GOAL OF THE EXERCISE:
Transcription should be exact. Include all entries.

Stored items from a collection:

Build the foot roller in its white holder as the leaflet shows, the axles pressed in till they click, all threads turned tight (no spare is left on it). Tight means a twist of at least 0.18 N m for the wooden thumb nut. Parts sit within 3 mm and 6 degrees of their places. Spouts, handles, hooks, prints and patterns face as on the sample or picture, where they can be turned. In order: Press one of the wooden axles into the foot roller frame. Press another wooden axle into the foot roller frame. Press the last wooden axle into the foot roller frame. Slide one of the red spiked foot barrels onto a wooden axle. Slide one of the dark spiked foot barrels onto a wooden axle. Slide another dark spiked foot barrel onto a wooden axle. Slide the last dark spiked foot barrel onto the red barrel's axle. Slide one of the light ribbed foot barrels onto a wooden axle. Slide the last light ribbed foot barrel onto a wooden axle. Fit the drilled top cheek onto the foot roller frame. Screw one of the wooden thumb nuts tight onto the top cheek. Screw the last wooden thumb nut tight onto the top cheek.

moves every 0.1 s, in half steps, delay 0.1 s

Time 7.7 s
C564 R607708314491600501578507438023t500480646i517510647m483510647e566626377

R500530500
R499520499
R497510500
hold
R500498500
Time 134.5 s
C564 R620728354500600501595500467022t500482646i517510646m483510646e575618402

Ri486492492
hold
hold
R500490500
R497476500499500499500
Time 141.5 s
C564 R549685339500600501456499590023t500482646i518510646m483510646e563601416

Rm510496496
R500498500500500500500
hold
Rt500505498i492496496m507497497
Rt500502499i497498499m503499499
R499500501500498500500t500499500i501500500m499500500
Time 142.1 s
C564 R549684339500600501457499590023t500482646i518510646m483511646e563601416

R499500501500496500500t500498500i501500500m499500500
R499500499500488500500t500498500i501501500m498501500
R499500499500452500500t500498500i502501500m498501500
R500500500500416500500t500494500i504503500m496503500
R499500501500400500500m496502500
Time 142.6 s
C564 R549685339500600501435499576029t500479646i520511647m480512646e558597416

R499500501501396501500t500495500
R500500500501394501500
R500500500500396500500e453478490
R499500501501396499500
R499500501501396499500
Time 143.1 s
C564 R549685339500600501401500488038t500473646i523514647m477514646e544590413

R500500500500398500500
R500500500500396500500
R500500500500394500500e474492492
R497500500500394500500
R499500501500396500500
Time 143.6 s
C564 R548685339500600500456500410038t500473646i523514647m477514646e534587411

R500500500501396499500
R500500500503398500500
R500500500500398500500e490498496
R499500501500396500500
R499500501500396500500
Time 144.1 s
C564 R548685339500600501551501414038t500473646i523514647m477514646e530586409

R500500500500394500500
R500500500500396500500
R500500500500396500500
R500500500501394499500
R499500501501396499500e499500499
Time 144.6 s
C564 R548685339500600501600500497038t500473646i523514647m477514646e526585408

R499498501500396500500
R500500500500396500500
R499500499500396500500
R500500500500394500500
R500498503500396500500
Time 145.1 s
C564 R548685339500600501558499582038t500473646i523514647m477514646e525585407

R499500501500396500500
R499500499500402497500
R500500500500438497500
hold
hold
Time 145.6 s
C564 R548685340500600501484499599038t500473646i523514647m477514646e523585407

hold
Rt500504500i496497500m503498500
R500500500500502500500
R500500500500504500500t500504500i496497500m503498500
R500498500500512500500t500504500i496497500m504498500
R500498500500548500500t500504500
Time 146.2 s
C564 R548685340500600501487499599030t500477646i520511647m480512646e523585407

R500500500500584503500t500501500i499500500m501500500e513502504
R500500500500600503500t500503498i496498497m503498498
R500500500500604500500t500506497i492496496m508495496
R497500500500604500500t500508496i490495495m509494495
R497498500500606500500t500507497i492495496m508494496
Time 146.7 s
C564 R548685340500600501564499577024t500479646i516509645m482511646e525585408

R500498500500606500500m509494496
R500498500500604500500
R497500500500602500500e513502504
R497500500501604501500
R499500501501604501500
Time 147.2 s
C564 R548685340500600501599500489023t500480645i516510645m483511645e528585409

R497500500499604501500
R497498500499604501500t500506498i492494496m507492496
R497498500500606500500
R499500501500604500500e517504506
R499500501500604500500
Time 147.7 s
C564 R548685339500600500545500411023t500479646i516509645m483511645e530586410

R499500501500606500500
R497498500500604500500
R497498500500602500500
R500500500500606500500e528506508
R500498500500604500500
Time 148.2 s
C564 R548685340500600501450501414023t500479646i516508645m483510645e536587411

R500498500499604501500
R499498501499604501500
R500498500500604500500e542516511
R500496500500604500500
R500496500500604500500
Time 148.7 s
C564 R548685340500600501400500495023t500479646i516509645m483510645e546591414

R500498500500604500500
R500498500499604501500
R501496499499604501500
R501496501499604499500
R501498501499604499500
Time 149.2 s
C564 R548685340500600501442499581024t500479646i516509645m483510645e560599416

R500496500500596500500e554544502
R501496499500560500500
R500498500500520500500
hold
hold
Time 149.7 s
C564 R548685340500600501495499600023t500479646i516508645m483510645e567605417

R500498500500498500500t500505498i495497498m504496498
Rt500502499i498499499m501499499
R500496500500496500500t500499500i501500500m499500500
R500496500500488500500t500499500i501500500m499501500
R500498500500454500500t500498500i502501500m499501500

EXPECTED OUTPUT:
Build the foot roller in its white holder as the leaflet shows, the axles pressed in till they click, all threads turned tight (no spare is left on it). Tight means a twist of at least 0.18 N m for the wooden thumb nut. Parts sit within 3 mm and 6 degrees of their places. Spouts, handles, hooks, prints and patterns face as on the sample or picture, where they can be turned. In order: Press one of the wooden axles into the foot roller frame. Press another wooden axle into the foot roller frame. Press the last wooden axle into the foot roller frame. Slide one of the red spiked foot barrels onto a wooden axle. Slide one of the dark spiked foot barrels onto a wooden axle. Slide another dark spiked foot barrel onto a wooden axle. Slide the last dark spiked foot barrel onto the red barrel's axle. Slide one of the light ribbed foot barrels onto a wooden axle. Slide the last light ribbed foot barrel onto a wooden axle. Fit the drilled top cheek onto the foot roller frame. Screw one of the wooden thumb nuts tight onto the top cheek. Screw the last wooden thumb nut tight onto the top cheek.

moves every 0.1 s, in half steps, delay 0.1 s

Time 7.7 s
C564 R607708314491600501578507438023t500480646i517510647m483510647e566626377

R500530500
R499520499
R497510500
hold
R500498500
Time 134.5 s
C564 R620728354500600501595500467022t500482646i517510646m483510646e575618402

Ri486492492
hold
hold
R500490500
R497476500499500499500
Time 141.5 s
C564 R549685339500600501456499590023t500482646i518510646m483510646e563601416

Rm510496496
R500498500500500500500
hold
Rt500505498i492496496m507497497
Rt500502499i497498499m503499499
R499500501500498500500t500499500i501500500m499500500
Time 142.1 s
C564 R549684339500600501457499590023t500482646i518510646m483511646e563601416

R499500501500496500500t500498500i501500500m499500500
R499500499500488500500t500498500i501501500m498501500
R499500499500452500500t500498500i502501500m498501500
R500500500500416500500t500494500i504503500m496503500
R499500501500400500500m496502500
Time 142.6 s
C564 R549685339500600501435499576029t500479646i520511647m480512646e558597416

R499500501501396501500t500495500
R500500500501394501500
R500500500500396500500e453478490
R499500501501396499500
R499500501501396499500
Time 143.1 s
C564 R549685339500600501401500488038t500473646i523514647m477514646e544590413

R500500500500398500500
R500500500500396500500
R500500500500394500500e474492492
R497500500500394500500
R499500501500396500500
Time 143.6 s
C564 R548685339500600500456500410038t500473646i523514647m477514646e534587411

R500500500501396499500
R500500500503398500500
R500500500500398500500e490498496
R499500501500396500500
R499500501500396500500
Time 144.1 s
C564 R548685339500600501551501414038t500473646i523514647m477514646e530586409

R500500500500394500500
R500500500500396500500
R500500500500396500500
R500500500501394499500
R499500501501396499500e499500499
Time 144.6 s
C564 R548685339500600501600500497038t500473646i523514647m477514646e526585408

R499498501500396500500
R500500500500396500500
R499500499500396500500
R500500500500394500500
R500498503500396500500
Time 145.1 s
C564 R548685339500600501558499582038t500473646i523514647m477514646e525585407

R499500501500396500500
R499500499500402497500
R500500500500438497500
hold
hold
Time 145.6 s
C564 R548685340500600501484499599038t500473646i523514647m477514646e523585407

hold
Rt500504500i496497500m503498500
R500500500500502500500
R500500500500504500500t500504500i496497500m503498500
R500498500500512500500t500504500i496497500m504498500
R500498500500548500500t500504500
Time 146.2 s
C564 R548685340500600501487499599030t500477646i520511647m480512646e523585407

R500500500500584503500t500501500i499500500m501500500e513502504
R500500500500600503500t500503498i496498497m503498498
R500500500500604500500t500506497i492496496m508495496
R497500500500604500500t500508496i490495495m509494495
R497498500500606500500t500507497i492495496m508494496
Time 146.7 s
C564 R548685340500600501564499577024t500479646i516509645m482511646e525585408

R500498500500606500500m509494496
R500498500500604500500
R497500500500602500500e513502504
R497500500501604501500
R499500501501604501500
Time 147.2 s
C564 R548685340500600501599500489023t500480645i516510645m483511645e528585409

R497500500499604501500
R497498500499604501500t500506498i492494496m507492496
R497498500500606500500
R499500501500604500500e517504506
R499500501500604500500
Time 147.7 s
C564 R548685339500600500545500411023t500479646i516509645m483511645e530586410

R499500501500606500500
R497498500500604500500
R497498500500602500500
R500500500500606500500e528506508
R500498500500604500500
Time 148.2 s
C564 R548685340500600501450501414023t500479646i516508645m483510645e536587411

R500498500499604501500
R499498501499604501500
R500498500500604500500e542516511
R500496500500604500500
R500496500500604500500
Time 148.7 s
C564 R548685340500600501400500495023t500479646i516509645m483510645e546591414

R500498500500604500500
R500498500499604501500
R501496499499604501500
R501496501499604499500
R501498501499604499500
Time 149.2 s
C564 R548685340500600501442499581024t500479646i516509645m483510645e560599416

R500496500500596500500e554544502
R501496499500560500500
R500498500500520500500
hold
hold
Time 149.7 s
C564 R548685340500600501495499600023t500479646i516508645m483510645e567605417

R500498500500498500500t500505498i495497498m504496498
Rt500502499i498499499m501499499
R500496500500496500500t500499500i501500500m499500500
R500496500500488500500t500499500i501500500m499501500
R500498500500454500500t500498500i502501500m499501500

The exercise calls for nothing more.